Foreign Exchange

We just recently got back from Chatel, France where we went skiing with our travel buddies from the UK and Amsterdam.  Good travel buddies are hard to find.  Being good friends with a person does not automatically make them a good travel companion. In fact, many a good friendships are ruined over vacation incompatibilities. So when you do find that special person or persons with whom you can successfully seek out adventure without too much additional drama, you make sure to nurture that relationship and put it to good use time after time.

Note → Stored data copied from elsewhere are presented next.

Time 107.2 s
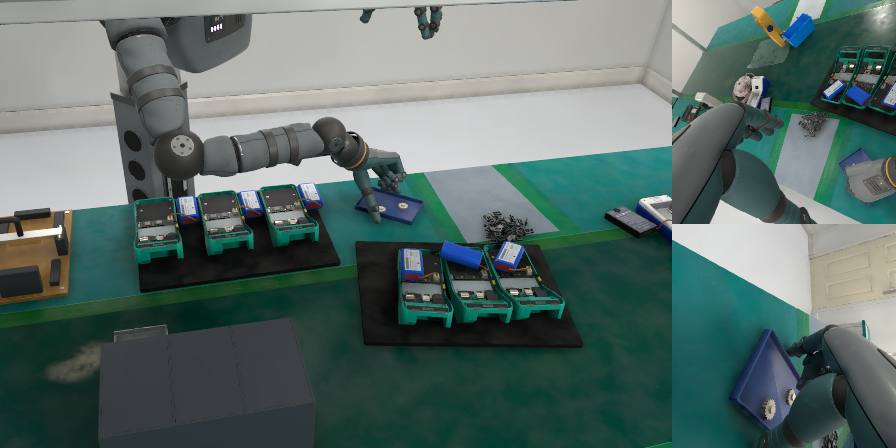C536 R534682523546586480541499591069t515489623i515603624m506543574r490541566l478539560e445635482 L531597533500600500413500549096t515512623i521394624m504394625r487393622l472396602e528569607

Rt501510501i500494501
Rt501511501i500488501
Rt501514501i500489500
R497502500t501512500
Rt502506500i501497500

We have tested our travel relationship with Andy and Lis (from South of London) and Niels and Minna (from Amsterdam) over the years by exploring multiple cities in the US and Europe.  Dean can be credited with cultivating these relationships after he lived in Amsterdam for 6 months during college.  I always had a bit of the travel bug, but got it full fledged after attending each couple’s wedding in their home countries. Then, we went to Florence, Italy and Javea, Spain. We missed a very good trip to South Africa when we first moved to Austin but enjoyed the couples visiting us as we moved from state to state before settling here. Recently, we have taken two ski trips to the French Alps. The first to Samoens in 2009 and this trip to Chatel.

Over the years, we have become attached to certain things from each other’s countries. In our bag this trip, we packed:

1) Twinkies: always a favorite.  Maybe it’s due to the lore that they have an indefinite shelf life. Maybe it’s the sweet mix of creamy and spongy goodness.  But we can always count on Twinkies to represent the best America has to offer. Wink. Wink.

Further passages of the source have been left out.